At 02:58 PM 6/22/2011, Jed Rothwell wrote:
Jeff Driscoll wrote:
no it doesn't give the mass of water as vapor because it only works
for measuring the mass of water of vapor in AIR.
NOT in a mixture of vapor and microscopic water DROPLETS

All air has microscopic water droplets in it. Sometimes they are macroscopic, for example, when it rains, or when someone takes a shower, or in any kitchen. Are you suggesting that this meter does not work when it rains? Or it does not work in a bathroom?

The meter will work there. However, if there are microscopic water droplets in any air, they will quickly vanish if the RH is below 100.


(If you think rain does not come indoors, you should visit a traditional Japanese house, or our house in Atlanta.)

Low temperature steam also always has microscopic water droplets in it.

That means condensed stream and this is why it's visible as a cloud.
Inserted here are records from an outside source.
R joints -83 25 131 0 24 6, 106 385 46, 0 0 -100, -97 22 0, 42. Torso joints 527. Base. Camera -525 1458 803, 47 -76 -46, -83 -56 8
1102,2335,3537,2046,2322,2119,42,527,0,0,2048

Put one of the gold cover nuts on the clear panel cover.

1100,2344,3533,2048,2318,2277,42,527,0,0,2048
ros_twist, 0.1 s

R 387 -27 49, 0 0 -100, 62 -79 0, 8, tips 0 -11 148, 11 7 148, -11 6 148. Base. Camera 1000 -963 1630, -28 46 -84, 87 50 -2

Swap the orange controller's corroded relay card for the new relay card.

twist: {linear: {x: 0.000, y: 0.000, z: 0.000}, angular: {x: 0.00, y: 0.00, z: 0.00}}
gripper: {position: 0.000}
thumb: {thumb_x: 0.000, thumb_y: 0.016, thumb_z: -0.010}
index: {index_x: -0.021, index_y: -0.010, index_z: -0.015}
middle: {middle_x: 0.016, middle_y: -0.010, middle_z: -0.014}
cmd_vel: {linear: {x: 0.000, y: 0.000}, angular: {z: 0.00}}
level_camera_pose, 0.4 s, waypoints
Live steam is invisible and has no "microscopic droplets" in it. Wet steam does, that's the very definition of wet steam. Wet steam is visible.

I'd think you could make a wet steam gauge that would work from light scattered by the droplets. Could be pretty simple, and would be calibrated to various flow rates.

There are really two issues here, that get conflated. One is wetness of steam, the other is the possibility of liquid water being pushed out of the chamber into the outlet hose.